Lunes, 7 de setiembre de 2026 - 09:19 UTC

Un tribunal federal argentino dispuso el viernes la restitución de la pintura Retrato de una dama a la familia del galerista judío neerlandés Jacques Goudstikker, casi 90 años después de que el régimen nazi saqueara su colección en Ámsterdam. La obra apareció el año pasado en una vivienda de Mar del Plata, a 400 kilómetros de Buenos Aires.

La resolución se adoptó en una audiencia presidida por el juez federal Santiago Inchausti, con participación del Ministerio Público Fiscal, los abogados de la heredera y los acusados. Patricia Kadgien y su marido, Juan Carlos Cortegoso, habían sido acusados de poseer y ocultar una obra de arte robada en el contexto de un genocidio. Tras sostener inicialmente que eran propietarios legítimos por herencia, aceptaron un acuerdo con la fiscalía para evitar el juicio oral y renunciaron de forma irrevocable a cualquier derecho sobre el cuadro. El pacto incluye una donación de 4,8 millones de pesos, unos 3.200 dólares, a la cooperadora de un hospital maternoinfantil. El fiscal Carlos Martínez consideró que el desenlace supone “una reparación de carácter histórico para las víctimas”.
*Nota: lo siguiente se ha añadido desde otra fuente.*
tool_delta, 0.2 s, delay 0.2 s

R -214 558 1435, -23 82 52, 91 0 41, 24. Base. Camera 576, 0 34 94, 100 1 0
Patricia Kadgien es hija de Friedrich Kadgien, integrante de las SS y experto financiero del régimen nacionalsocialista desde 1938, con un papel destacado en la compra de divisas y en el saqueo de los territorios ocupados. Un informe estadounidense de 1945 lo describía como “una serpiente de la peor calaña”. Huyó a Suiza, después a Brasil y finalmente a Argentina, donde se estableció como empresario y murió en 1978 sin haber sido juzgado.

El hallazgo se produjo por un anuncio inmobiliario. En agosto de 2025, con motivo de los ochenta años del final de la Segunda Guerra Mundial, el diario neerlandés Algemeen Dagblad envió al corresponsal Peter Schouten a Mar del Plata para intentar contactar a las hijas de Kadgien. Nadie lo atendió, pero advirtió un cartel de venta en la fachada. Al buscar el aviso en la web de la inmobiliaria, encontró entre las fotografías del interior el cuadro colgado en la sala de estar. El matrimonio permaneció 72 horas detenido hasta entregar la obra.

Se trata de un óleo sobre lienzo de 119,5 por 89 centímetros. En los registros de Goudstikker figuraba atribuido a Giuseppe Ghislandi, pero el peritaje de la Academia Nacional de Bellas Artes argentina confirmó que corresponde a Giacomo Ceruti, pintor italiano del siglo XVIII conocido como Il Pitocchetto. Su valor de mercado se estima en unos 250.000 euros.

La pintura será entregada a Marei von Saher, nuera del galerista, que ha dedicado décadas a localizar las piezas de la colección, superior a 1.100 obras. A través de sus abogados manifestó que no consiente “86 años de expolio” pero que no busca venganza ni indemnización. Su intención es que el cuadro se exhiba en préstamo en un museo de Buenos Aires antes de su devolución. Permanece bajo custodia de la Corte Suprema argentina.